# Security & Technical Debt

Items identified during code review that should be addressed before production.

## High Priority

### Social login providers (Zitadel IDP configuration)
Configure external identity providers in Zitadel so users can sign in with social accounts. Each requires creating OAuth2 credentials with the respective provider and registering them in Zitadel Console → Settings → Identity Providers.

1. **Google** — Google Cloud Console OAuth 2.0 Client ID
2. **Apple** — Apple Developer Sign in with Apple service ID + key
3. **Facebook** — Meta for Developers app with Facebook Login product

No code changes needed in the SvelteKit app — Zitadel's login page shows social buttons automatically once IDPs are configured.

## Medium Priority

### Custom login UI
Replace the default Zitadel login v1 UI with a fully custom login/signup flow built into the SvelteKit dashboard using Zitadel's Session API. Includes: login, signup, password reset, 2FA flows. Must match PVM visual design.

### Frontend handling of RefreshAccessTokenError
The session now exposes `session.error` when token refresh fails, but no frontend component checks this to redirect the user to `/login`. Add a check in the dashboard layout or a client-side hook.

## Low Priority

### PAT expiration
Machine user PAT expires 2030-01-01. Fine for dev, but production should use shorter-lived credentials.

### Running Zitadel as root (`docker-compose.dev.yml`)
`user: "0"` is required for `start-from-init` to write the PAT file. Dev-only concern — production deployment should use proper volume permissions.

## Resolved

### ~~Token refresh logic~~ (done)
Added expiry check + refresh in `auth.ts` JWT callback. Uses `refreshToken` to call Zitadel's token endpoint with `client_secret_basic`.

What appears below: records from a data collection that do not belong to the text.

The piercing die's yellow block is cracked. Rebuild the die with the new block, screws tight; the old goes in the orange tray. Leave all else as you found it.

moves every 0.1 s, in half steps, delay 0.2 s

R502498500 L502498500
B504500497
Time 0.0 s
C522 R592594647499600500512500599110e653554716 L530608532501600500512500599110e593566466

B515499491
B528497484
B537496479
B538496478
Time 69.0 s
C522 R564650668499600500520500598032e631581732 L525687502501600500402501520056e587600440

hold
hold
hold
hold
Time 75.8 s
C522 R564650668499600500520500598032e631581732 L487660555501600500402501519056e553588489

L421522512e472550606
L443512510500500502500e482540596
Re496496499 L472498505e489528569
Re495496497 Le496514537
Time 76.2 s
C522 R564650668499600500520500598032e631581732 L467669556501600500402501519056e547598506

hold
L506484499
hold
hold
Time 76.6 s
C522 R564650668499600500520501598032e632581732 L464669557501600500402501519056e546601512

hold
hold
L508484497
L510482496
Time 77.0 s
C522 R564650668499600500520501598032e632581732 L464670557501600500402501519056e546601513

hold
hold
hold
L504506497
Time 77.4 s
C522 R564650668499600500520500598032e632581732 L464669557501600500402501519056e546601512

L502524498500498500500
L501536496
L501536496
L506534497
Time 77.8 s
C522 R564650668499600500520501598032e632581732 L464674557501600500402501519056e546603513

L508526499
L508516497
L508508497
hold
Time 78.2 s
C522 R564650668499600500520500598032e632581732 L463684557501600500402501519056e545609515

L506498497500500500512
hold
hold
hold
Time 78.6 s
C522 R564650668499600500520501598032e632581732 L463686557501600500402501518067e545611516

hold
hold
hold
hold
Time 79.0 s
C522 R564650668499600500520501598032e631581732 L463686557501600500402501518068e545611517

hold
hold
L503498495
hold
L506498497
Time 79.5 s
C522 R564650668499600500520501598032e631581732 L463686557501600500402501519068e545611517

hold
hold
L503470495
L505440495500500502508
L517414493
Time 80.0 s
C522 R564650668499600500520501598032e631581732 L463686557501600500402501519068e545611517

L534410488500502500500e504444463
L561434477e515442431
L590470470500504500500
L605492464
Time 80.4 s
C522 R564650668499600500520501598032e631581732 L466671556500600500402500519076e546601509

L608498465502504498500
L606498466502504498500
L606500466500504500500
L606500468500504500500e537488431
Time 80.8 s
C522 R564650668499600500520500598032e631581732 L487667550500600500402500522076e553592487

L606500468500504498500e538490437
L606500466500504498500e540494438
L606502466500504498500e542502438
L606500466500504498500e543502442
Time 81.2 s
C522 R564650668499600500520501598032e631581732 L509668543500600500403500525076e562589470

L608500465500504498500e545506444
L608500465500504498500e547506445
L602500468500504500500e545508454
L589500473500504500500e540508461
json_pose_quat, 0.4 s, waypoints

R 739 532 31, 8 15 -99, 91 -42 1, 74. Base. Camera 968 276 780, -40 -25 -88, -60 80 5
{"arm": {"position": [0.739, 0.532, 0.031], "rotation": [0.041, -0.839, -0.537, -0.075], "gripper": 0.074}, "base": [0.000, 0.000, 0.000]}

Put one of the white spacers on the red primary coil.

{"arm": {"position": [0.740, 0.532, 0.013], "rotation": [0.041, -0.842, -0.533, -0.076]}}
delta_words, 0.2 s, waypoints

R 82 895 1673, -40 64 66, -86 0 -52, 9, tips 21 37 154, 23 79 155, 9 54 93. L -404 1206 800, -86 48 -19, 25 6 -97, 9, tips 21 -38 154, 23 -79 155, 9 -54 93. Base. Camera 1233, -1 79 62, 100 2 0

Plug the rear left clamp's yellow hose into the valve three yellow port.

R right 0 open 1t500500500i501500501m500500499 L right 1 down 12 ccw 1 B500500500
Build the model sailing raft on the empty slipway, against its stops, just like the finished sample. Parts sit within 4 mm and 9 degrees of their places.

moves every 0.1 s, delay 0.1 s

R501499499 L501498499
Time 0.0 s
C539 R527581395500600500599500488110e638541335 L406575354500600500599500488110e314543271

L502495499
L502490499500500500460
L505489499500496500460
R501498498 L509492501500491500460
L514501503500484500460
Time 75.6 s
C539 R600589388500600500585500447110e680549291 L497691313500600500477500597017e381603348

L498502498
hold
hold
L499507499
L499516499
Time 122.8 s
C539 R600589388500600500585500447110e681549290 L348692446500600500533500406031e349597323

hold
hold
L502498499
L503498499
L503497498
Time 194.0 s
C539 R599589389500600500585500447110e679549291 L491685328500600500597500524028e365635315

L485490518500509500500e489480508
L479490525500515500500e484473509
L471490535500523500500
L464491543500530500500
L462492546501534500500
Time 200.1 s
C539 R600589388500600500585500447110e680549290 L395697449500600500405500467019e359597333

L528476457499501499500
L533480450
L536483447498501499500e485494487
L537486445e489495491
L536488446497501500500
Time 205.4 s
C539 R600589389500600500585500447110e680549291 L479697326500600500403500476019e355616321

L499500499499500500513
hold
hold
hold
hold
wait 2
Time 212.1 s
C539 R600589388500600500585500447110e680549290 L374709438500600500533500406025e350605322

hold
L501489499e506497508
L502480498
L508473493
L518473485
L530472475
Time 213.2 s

### ~~JWKS cache thundering herd~~ (done)
Added `tokio::sync::Mutex` refresh lock with double-checked locking in `jwks.rs`. Only one request triggers HTTP refresh; others wait.

### ~~`trustHost: true`~~ (done)
Changed to `trustHost: dev` — uses SvelteKit's `$app/environment` to enable only in dev mode.

### ~~`devMode: true`~~ (done)
Made conditional on `ZITADEL_PRODUCTION` env var in `setup-zitadel.sh`.

### ~~Shell script JSON parsing~~ (done)
Replaced all `grep -o`/`cut` with `jq -r` in `setup-zitadel.sh`. Added jq preflight check.